Findings from a PATH study on the cost and operational context of HPV vaccine delivery in six countries

Home > Findings from a PATH study on the cost and operational context of HPV vaccine delivery in six countries

Human papillomavirus (HPV) vaccines are unique in the world of routine immunization due to their timing. Many vaccines are given to young children, but HPV vaccination occurs at adolescence, when pediatric visits are no longer routine. As HPV vaccine delivery strategies to reach this population vary by country, so does program cost.

PATH recently worked with immunization program managers on a study to assess operational context and estimate ongoing costs of HPV vaccine delivery (excluding the cost of vaccines and supplies) beyond the introduction years from the perspective of the health system. The study generated evidence on delivering a two-dose HPV vaccination schedule in six countries: Ethiopia, Guyana, Rwanda, Senegal, Sri Lanka, and Uganda.

The results, recently published in the journal Vaccine, shed light on the operational context and costs per HPV vaccine dose delivered.

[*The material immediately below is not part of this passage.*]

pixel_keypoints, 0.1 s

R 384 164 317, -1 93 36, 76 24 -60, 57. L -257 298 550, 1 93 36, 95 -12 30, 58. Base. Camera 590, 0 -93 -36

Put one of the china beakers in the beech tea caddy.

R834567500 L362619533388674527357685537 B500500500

They point to key opportunities that policymakers may wish to consider for greater cost efficiencies, particularly as programs seek to rebuild and accelerate coverage after the acute phase of the COVID-19 pandemic.

Findings across the six study countries show that HPV vaccines were largely administered through school-based sessions, with variations in the number of doses delivered, the range of other program activities carried out, and cost estimates. Opportunities to increase the number of doses delivered, such as vaccinating multiple cohorts concurrently or adopting a single-dose vaccination schedule, could improve cost efficiency.